Tuesday, December 11, 2012

Hiding Out With The Cuttlefish

Common Cuttlefish (Sepia officinalis)
The ability of cephalopods to vary their colour has been known since antiquity and while most species can achieve impressive colour changes, few can match the common cuttlefish (Sepia officinalis) for sheer dramatic quality. This is in part due to the size (1.5 mm in diameter) and density (50 per square mm) of the chromatophores (1), the neurally controlled colour bearing organs that can change the pigmentation and hence appearance of the animal with incredible detail. However in part it is, as the chromatophores are just one movement in the symphony that makes each animals body pattern.

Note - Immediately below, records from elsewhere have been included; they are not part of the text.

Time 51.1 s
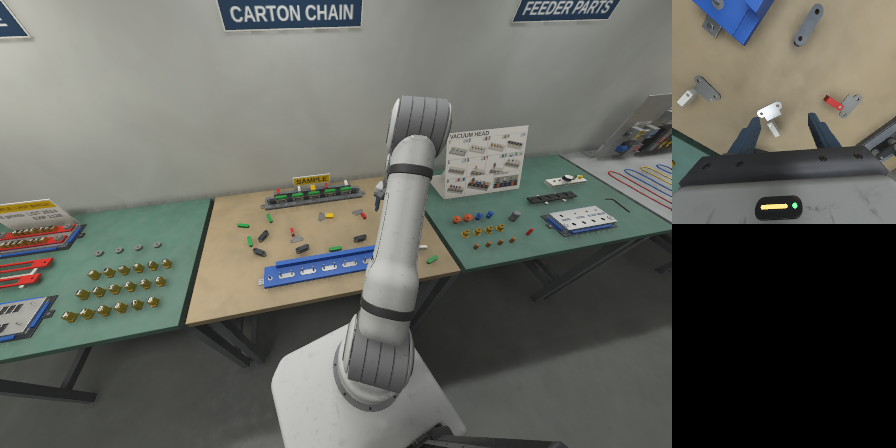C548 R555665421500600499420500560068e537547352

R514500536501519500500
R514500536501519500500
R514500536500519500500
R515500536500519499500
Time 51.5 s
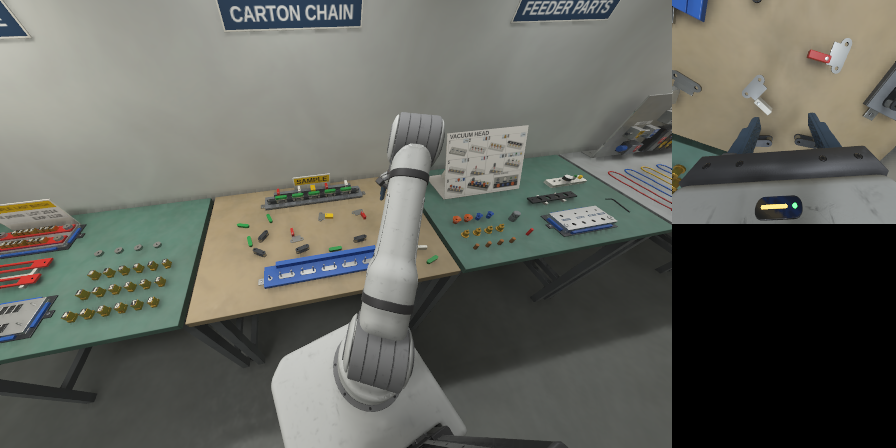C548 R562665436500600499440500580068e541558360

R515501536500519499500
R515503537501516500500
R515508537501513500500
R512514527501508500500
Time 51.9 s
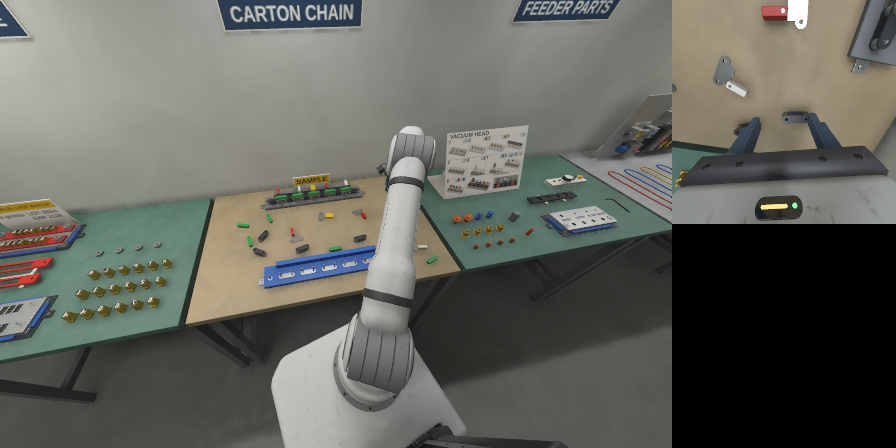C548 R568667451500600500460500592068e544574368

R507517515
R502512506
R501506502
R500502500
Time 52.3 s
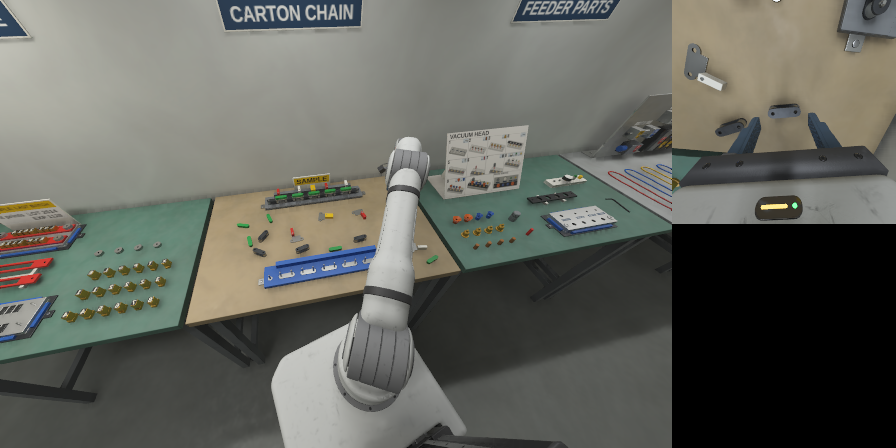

Body pattern change is used in feeding feeding, avoiding predators and communication, and is therefore an integral part of S. officinalis life history. Its most striking aspect are the chromatophores, organs that are unique in the animal kingdom to cephalopods. Body pattern is controlled in a hierarchical fashion in S. officinalis: behaviour will dictate body pattern and hence organ response. Body pattern is constructed using four components, such as coloration of which chromatophores play a part. However, they are aided by organs such as leucophores which scatter light of all waveslengths and iridiphores, which produce interference colours when viewed from certain angles, often giving pink and iridescent greens and blues (1). The other three components are textural (the smoothness or papillation of the skin), postural (the orientation of the body parts) and locomotor (the action of the animal, e.g. resting, burying, scuttling, etc.). These components are themselves divided into units which are in turn divided into elements, such as the previously mentioned chromatophores. This complex hierarchy of organisation allows for the wide variety of body shapes observed in S. officinalis.
 
Such an intricate response mechanism is under tight control of the central nervous system and is driven by visual stimuli. Environmental cues taken in by the eye and transferred to the optic lobe where information is processed and transferred to the lateral basal lobe which will control motor response (1). Amazingly, these neural areas are already well developed upon hatching in S. officinalis and newly emerged cuttlefish are immediately able to conceal themselves from predators (2). They use strategies such as colour resemblence, disruptive coloration, obliterative shading, shadow elimination, disguise and adaptive behaviour to avoid becoming a meal from fish such as the Comber (Serranus cabrilla).
 
Human ability to distinguish symmetrical objects easily and quickly lead to the assumption that the use of these behaviours would be greatly enhanced by the use of asymmetrical patterns. However, it has been demonstrated that in cryptic behaviour, S. officinalis will exhibit a high degree of bilateral symmetry (3). This seems counter-intuitive: symmetrical objects would stick out much more obviously in a random, asymmetrical environment. Yet S. officinalis is notoriously difficult to spot in its native environment. This may be due to a number of factors (3). Predators of S. officinalis may not use symmetry as a visual clue. Also the orientation of the axis of symmetry is important, as unless the axis is horizontal or vertical, symmetry becomes less apparent to the viewer. Alternatively, symmetry may play a vital role in concealment. By highlighting a symmetrical pattern on its body, S. officinalis may be taking the emphasis off its own body shape, making it seem just an interesting but inedible artifact to its predators.
References:
  1. Hanlon and Messenger, 1998. Cephalod Behaviour pp. 31-46
  2. Langridge, 2006. Proceedings of the Royal Society Series B 273 pp. 959-967
  3. Hanlon and J. B. Messenger, 1988. Philosophical Transactions of the Royal Society of London, Series B, Biological Sciences 320 pp. 437-487
Cuttlefish picture taken at Galway Atlantiquaria, Salthill, Co. Galway.